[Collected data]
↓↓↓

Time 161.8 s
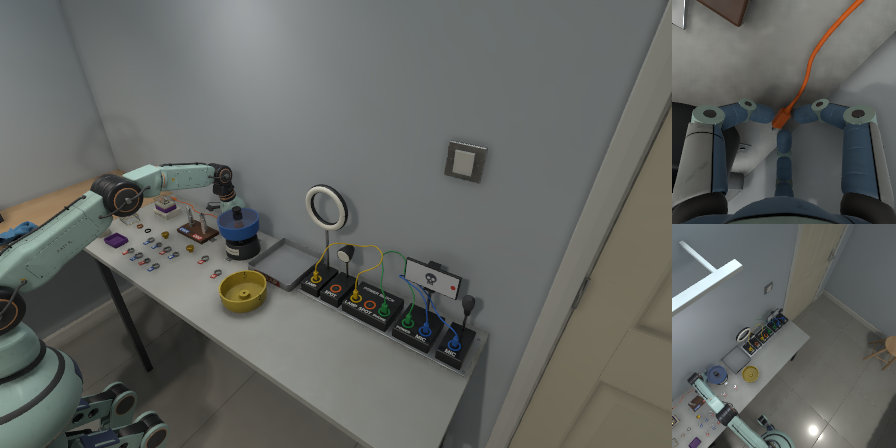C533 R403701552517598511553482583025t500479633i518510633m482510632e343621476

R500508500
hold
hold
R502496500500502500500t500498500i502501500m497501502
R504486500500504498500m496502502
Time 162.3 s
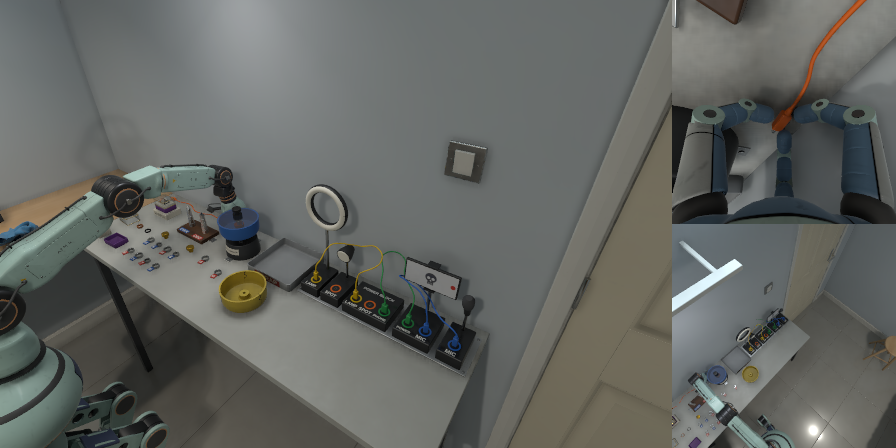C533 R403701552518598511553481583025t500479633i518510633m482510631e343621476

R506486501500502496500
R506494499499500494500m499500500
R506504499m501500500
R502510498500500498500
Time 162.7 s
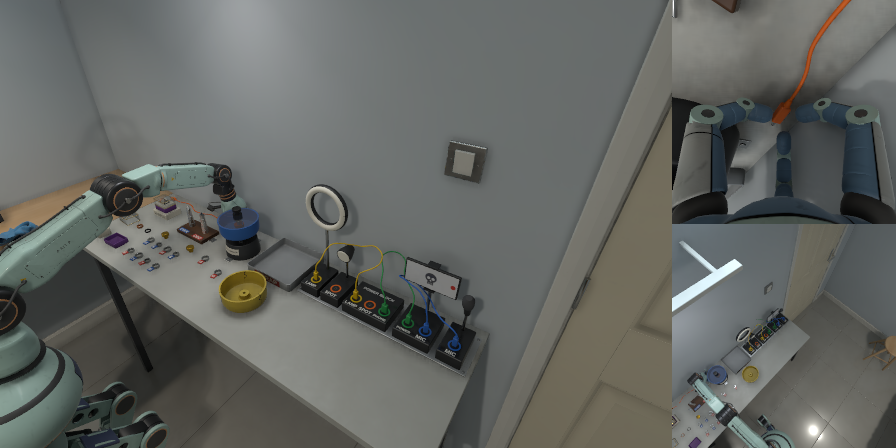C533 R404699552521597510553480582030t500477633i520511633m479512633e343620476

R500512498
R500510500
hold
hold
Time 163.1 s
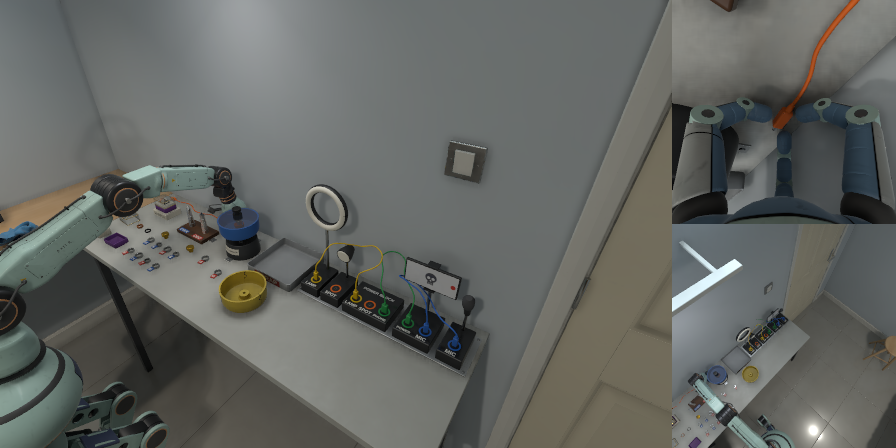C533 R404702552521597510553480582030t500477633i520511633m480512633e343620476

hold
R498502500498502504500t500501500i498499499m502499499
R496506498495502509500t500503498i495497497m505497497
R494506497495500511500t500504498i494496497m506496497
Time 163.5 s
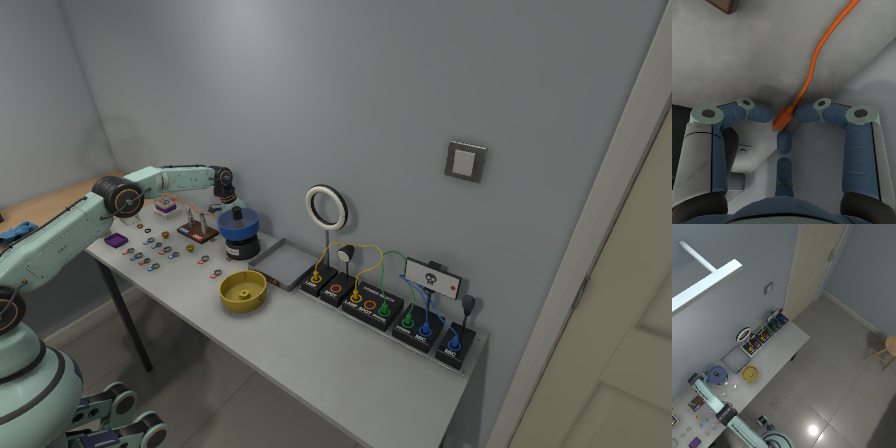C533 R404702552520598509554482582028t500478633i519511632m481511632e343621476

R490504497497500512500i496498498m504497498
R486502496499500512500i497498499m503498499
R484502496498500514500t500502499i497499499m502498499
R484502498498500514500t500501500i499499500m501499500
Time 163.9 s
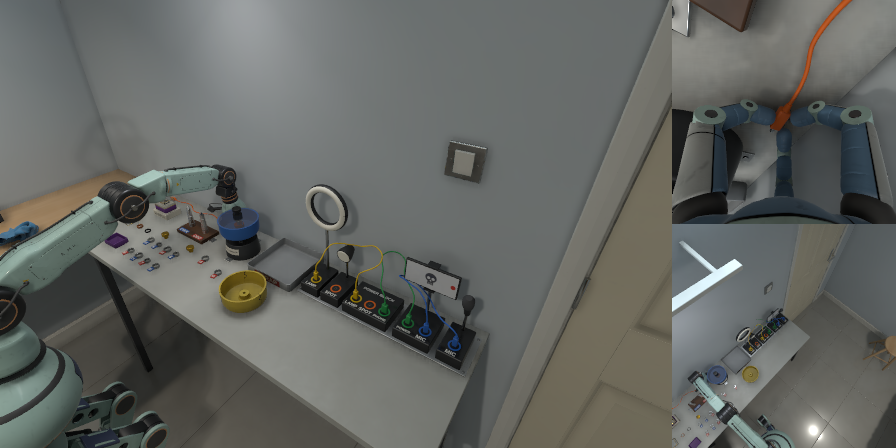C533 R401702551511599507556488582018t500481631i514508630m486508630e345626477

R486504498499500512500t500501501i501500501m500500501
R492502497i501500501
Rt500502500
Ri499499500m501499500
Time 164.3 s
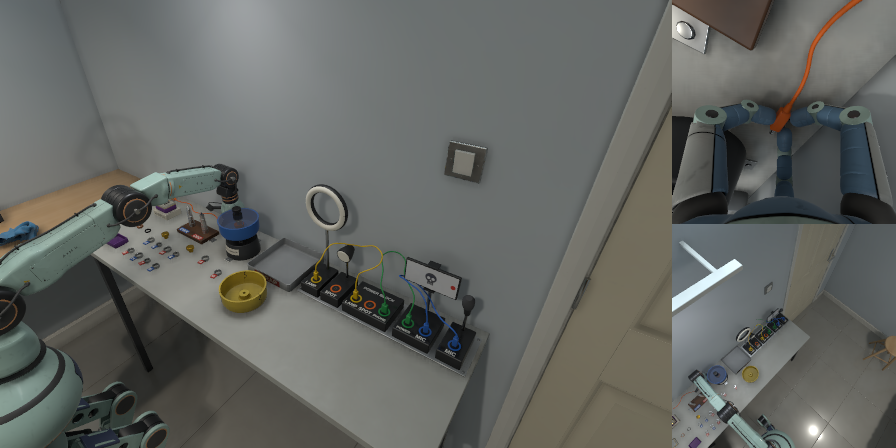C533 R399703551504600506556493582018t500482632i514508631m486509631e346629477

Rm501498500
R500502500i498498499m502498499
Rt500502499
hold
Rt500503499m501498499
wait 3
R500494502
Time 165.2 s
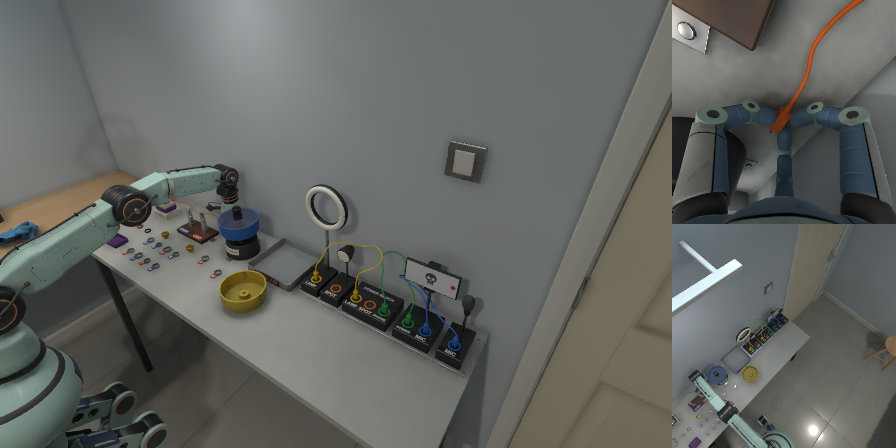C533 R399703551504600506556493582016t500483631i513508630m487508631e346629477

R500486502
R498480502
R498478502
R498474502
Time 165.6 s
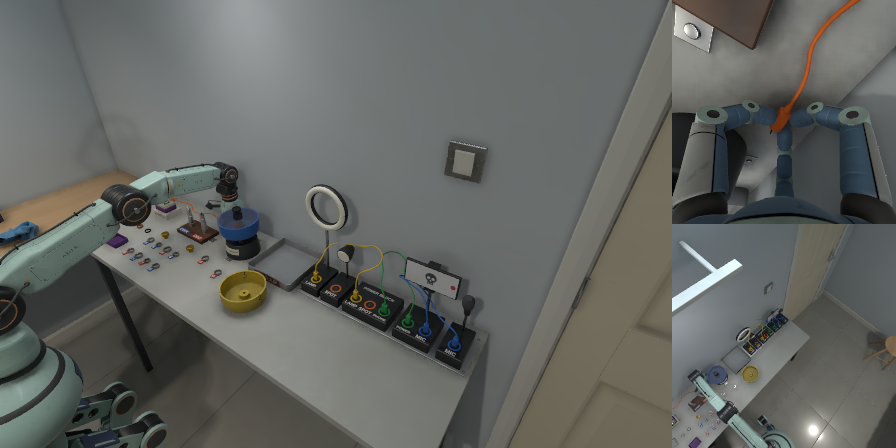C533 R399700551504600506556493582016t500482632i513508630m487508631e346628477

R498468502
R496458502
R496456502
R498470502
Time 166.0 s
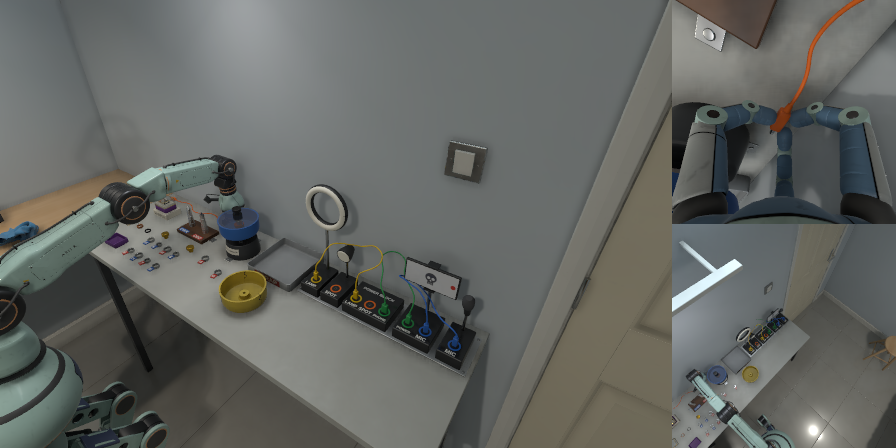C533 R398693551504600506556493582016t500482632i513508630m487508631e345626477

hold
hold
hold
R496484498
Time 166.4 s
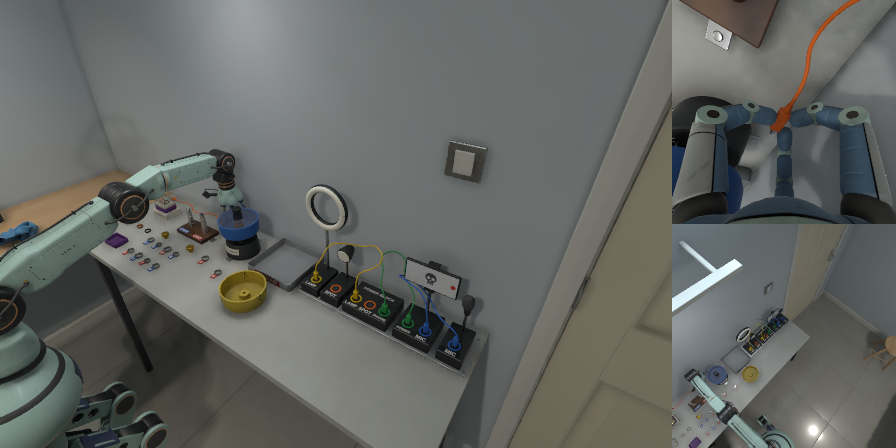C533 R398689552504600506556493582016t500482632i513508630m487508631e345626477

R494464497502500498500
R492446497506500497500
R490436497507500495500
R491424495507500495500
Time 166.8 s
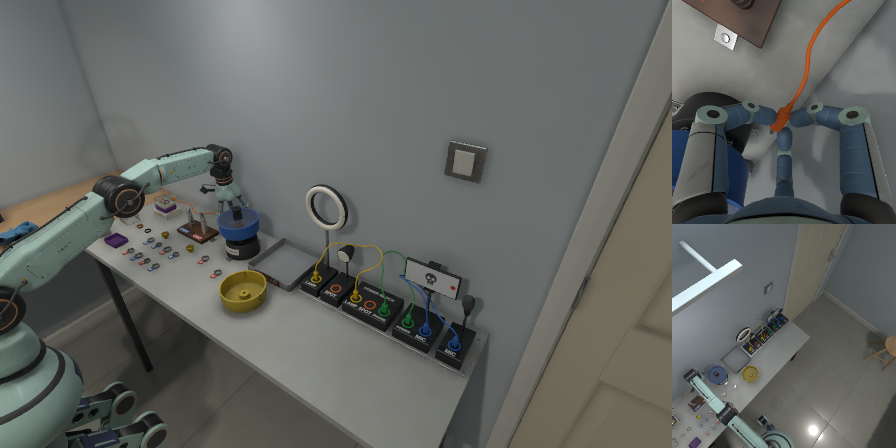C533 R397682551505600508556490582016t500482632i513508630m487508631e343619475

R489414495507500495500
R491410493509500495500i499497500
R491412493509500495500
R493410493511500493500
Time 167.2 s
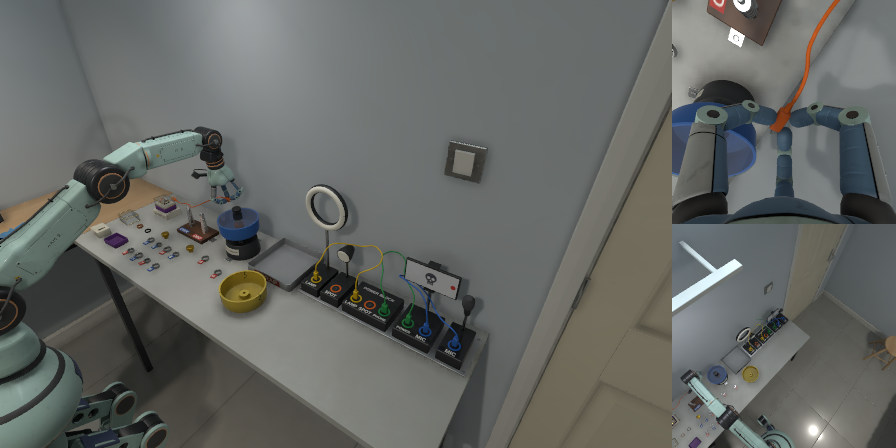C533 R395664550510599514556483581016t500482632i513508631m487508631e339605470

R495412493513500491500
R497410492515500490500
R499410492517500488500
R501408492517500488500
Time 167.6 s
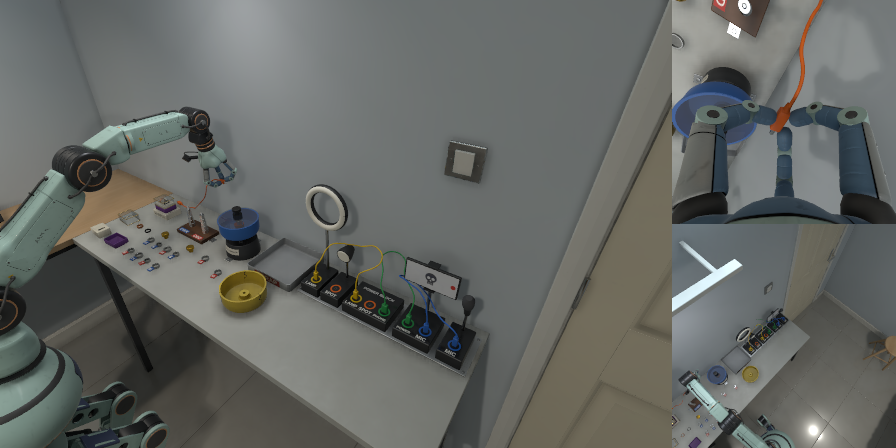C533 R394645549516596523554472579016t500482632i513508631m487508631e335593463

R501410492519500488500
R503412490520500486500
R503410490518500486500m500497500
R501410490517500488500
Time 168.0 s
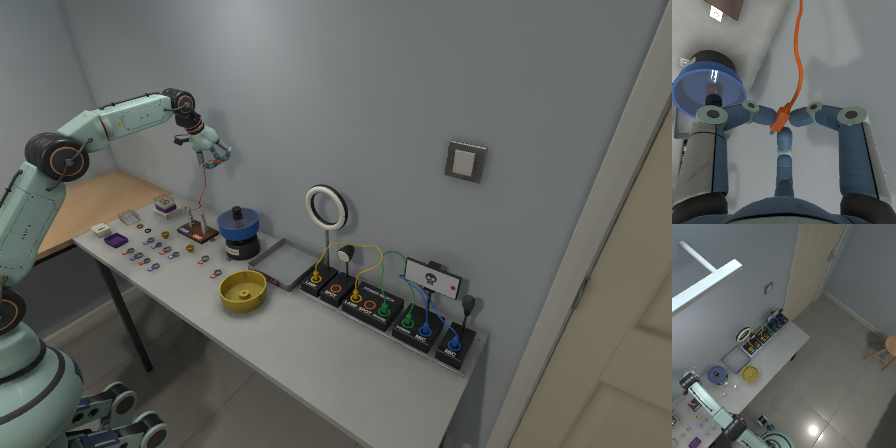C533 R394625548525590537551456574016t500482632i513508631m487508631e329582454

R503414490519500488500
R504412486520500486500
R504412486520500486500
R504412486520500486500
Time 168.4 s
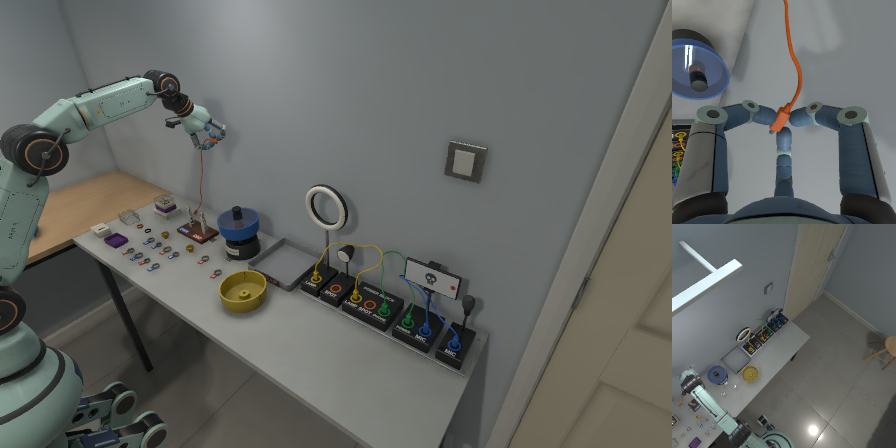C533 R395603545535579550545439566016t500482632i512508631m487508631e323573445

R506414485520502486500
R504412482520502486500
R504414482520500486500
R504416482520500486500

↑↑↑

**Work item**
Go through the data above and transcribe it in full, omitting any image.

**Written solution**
Time 161.8 s
C533 R403701552517598511553482583025t500479633i518510633m482510632e343621476

R500508500
hold
hold
R502496500500502500500t500498500i502501500m497501502
R504486500500504498500m496502502
Time 162.3 s
C533 R403701552518598511553481583025t500479633i518510633m482510631e343621476

R506486501500502496500
R506494499499500494500m499500500
R506504499m501500500
R502510498500500498500
Time 162.7 s
C533 R404699552521597510553480582030t500477633i520511633m479512633e343620476

R500512498
R500510500
hold
hold
Time 163.1 s
C533 R404702552521597510553480582030t500477633i520511633m480512633e343620476

hold
R498502500498502504500t500501500i498499499m502499499
R496506498495502509500t500503498i495497497m505497497
R494506497495500511500t500504498i494496497m506496497
Time 163.5 s
C533 R404702552520598509554482582028t500478633i519511632m481511632e343621476

R490504497497500512500i496498498m504497498
R486502496499500512500i497498499m503498499
R484502496498500514500t500502499i497499499m502498499
R484502498498500514500t500501500i499499500m501499500
Time 163.9 s
C533 R401702551511599507556488582018t500481631i514508630m486508630e345626477

R486504498499500512500t500501501i501500501m500500501
R492502497i501500501
Rt500502500
Ri499499500m501499500
Time 164.3 s
C533 R399703551504600506556493582018t500482632i514508631m486509631e346629477

Rm501498500
R500502500i498498499m502498499
Rt500502499
hold
Rt500503499m501498499
wait 3
R500494502
Time 165.2 s
C533 R399703551504600506556493582016t500483631i513508630m487508631e346629477

R500486502
R498480502
R498478502
R498474502
Time 165.6 s
C533 R399700551504600506556493582016t500482632i513508630m487508631e346628477

R498468502
R496458502
R496456502
R498470502
Time 166.0 s
C533 R398693551504600506556493582016t500482632i513508630m487508631e345626477

hold
hold
hold
R496484498
Time 166.4 s
C533 R398689552504600506556493582016t500482632i513508630m487508631e345626477

R494464497502500498500
R492446497506500497500
R490436497507500495500
R491424495507500495500
Time 166.8 s
C533 R397682551505600508556490582016t500482632i513508630m487508631e343619475

R489414495507500495500
R491410493509500495500i499497500
R491412493509500495500
R493410493511500493500
Time 167.2 s
C533 R395664550510599514556483581016t500482632i513508631m487508631e339605470

R495412493513500491500
R497410492515500490500
R499410492517500488500
R501408492517500488500
Time 167.6 s
C533 R394645549516596523554472579016t500482632i513508631m487508631e335593463

R501410492519500488500
R503412490520500486500
R503410490518500486500m500497500
R501410490517500488500
Time 168.0 s
C533 R394625548525590537551456574016t500482632i513508631m487508631e329582454

R503414490519500488500
R504412486520500486500
R504412486520500486500
R504412486520500486500
Time 168.4 s
C533 R395603545535579550545439566016t500482632i512508631m487508631e323573445

R506414485520502486500
R504412482520502486500
R504414482520500486500
R504416482520500486500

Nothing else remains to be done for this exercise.